A beeper goes off on his wrist and his thinko says, “It is time to return to the capsule. Shall I guide you?”

And suddenly it all collapses into a pile of ashes, the whole shimmering fantasy perishing in an instant.

“Where are you going?” she calls.

“Back,” he says. He whispers the word hoarsely—croaks it, in fact.

“Tom!”

“Please. Please.”

He can’t bear to look at her. His defeat is total; his shame is cosmic. But he isn’t going to stay here. He isn’t. He isn’t. He simply isn’t. He slinks away, feeling her burning contemptuous glare drilling holes in his shoulderblades. The quiet voice of the thinko steadily instructs him, leading him around pitfalls and obstacles. After a time he looks back and can no longer see her.

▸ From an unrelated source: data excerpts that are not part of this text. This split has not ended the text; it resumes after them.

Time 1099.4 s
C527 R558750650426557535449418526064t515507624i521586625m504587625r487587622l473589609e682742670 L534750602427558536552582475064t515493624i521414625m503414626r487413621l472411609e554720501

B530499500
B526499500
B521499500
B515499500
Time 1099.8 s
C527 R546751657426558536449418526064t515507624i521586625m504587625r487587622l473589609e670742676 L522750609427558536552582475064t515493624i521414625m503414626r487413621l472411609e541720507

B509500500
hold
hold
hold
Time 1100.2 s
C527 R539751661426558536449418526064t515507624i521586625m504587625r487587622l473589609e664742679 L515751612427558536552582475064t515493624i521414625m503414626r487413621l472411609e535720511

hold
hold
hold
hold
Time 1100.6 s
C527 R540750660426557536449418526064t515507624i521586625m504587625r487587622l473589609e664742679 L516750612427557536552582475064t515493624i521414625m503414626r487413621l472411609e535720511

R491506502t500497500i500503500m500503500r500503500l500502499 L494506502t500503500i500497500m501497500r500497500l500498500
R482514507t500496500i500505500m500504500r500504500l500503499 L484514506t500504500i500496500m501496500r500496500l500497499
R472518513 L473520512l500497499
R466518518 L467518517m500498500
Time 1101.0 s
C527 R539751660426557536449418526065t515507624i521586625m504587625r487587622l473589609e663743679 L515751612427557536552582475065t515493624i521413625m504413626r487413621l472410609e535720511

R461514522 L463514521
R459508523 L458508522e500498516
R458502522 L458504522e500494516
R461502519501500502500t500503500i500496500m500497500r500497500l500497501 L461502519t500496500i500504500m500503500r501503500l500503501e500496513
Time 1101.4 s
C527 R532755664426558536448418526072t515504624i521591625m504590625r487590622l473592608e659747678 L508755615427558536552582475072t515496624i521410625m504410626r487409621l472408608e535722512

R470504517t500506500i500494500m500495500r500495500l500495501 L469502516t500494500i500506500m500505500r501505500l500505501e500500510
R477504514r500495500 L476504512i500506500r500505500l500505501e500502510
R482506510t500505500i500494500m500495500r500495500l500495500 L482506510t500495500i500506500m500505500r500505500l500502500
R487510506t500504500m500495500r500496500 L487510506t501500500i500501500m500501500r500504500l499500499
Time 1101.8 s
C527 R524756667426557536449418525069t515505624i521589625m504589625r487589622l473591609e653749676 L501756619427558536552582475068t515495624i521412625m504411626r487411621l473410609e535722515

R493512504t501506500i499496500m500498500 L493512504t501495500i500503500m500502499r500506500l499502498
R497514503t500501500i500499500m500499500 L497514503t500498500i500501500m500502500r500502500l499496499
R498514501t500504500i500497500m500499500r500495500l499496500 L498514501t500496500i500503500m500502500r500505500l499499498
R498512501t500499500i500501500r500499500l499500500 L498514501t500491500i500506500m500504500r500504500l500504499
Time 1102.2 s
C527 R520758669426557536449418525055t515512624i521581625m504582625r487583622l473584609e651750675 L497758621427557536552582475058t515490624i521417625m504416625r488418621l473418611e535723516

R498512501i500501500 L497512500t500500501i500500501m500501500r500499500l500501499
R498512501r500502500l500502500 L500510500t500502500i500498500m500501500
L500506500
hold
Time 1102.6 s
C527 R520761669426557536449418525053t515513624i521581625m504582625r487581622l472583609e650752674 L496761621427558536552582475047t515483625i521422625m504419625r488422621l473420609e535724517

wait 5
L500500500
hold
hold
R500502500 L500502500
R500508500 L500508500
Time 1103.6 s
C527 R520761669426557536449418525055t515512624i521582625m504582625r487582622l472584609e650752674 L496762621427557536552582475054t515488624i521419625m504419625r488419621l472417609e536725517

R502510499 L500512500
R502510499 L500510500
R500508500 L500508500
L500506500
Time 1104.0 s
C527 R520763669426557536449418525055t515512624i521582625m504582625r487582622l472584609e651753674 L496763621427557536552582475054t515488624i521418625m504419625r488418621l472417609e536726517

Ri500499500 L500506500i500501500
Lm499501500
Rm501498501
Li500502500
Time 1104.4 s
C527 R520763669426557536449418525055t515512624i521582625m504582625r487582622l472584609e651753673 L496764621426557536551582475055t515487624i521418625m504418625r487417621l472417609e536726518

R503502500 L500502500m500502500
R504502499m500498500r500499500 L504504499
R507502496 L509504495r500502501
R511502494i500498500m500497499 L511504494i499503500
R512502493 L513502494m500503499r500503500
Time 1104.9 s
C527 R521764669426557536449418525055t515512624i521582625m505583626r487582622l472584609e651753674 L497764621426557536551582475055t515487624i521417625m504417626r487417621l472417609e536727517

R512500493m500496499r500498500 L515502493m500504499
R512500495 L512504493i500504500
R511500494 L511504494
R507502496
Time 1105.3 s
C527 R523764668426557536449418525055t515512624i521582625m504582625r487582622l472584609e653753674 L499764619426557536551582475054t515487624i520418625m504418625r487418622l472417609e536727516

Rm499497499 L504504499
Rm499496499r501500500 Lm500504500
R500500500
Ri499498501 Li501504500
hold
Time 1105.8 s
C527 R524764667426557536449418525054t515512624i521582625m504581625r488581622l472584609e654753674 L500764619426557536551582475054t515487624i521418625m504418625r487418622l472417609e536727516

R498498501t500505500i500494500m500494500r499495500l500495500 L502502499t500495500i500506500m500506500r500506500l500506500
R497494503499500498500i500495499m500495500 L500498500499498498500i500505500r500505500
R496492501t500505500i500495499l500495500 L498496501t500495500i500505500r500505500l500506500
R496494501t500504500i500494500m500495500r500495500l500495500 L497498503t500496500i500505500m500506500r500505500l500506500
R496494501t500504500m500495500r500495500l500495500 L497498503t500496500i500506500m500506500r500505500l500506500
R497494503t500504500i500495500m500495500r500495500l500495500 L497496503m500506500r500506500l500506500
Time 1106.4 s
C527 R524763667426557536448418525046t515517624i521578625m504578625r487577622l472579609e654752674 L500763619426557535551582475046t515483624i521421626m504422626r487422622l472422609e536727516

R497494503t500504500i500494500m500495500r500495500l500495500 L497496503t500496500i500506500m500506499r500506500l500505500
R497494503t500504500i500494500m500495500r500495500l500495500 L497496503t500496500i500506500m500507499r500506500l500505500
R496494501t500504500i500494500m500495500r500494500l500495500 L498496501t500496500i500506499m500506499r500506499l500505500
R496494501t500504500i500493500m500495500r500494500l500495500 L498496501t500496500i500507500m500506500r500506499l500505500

On the way back to the capsule he passes a pair of sauropods mating, a tyrannosaur in full slather, another thing with talons like scythes, and half a dozen others. The thinko obligingly provides him with their names, but Mallory doesn’t even give them a glance. The brutal fact of his own inescapable cowardice is the only thing that occupies his mind. She has had the courage to turn her back on the stagnant overperfect world where they live, regardless of all danger, whereas he—he—

“There is the capsule, sir,” the thinko says triumphantly.

Last chance, Mallory.

No. No. No. He can’t do it.

He climbs in. Waits. Something ghastly appears outside, all teeth and claws, and peers balefully at him through the window. Mallory peers back at it, nose to nose, hardly caring what happens to him now. The creature takes an experimental nibble at the capsule. The impervious metal resists. The dinosaur shrugs and waddles away.

A chime goes off. The Late Cretaceous turns blurry and disappears.

In mid-October, seven weeks after his return, he is telling the somewhat edited version of his adventure at a party for the fifteenth time that month when a woman to his left says, “There’s someone in the other room who’s just came back from the dinosaur tour too.”

“Really,” says Mallory, without enthusiasm.

“You and she would love to compare notes, I’ll bet. Wait, and I’ll get her. Jayne! Jayne, come in here for a moment!”

Mallory gasps. Color floods his face. His mind swirls in bewilderment and chagrin. Her eyes are as sparkling and alert as ever, her hair is a golden cloud.

“But you told me—”

“Yes,” she says. “I did, didn’t I?”

“Your capsule—you said it had gone back—”

“It was just on the far side of the ankylosaurs, behind the horsetails. I got to the Cretaceous about eight hours before you did. I had signed up for a 24-hour tour.”

“And you let me believe—”

“Yes. So I did.” She grins at him and says softly, “It was a lovely fantasy, don’t you think?”

He comes close to her and gives her a cold, hard stare. “What would you have done if I had let my capsule go back without me and stranded myself there for the sake of your lovely fantasy? Or didn’t you stop to think about that?”

“I don’t know,” she tells him. “I just don’t know.” And she laughs.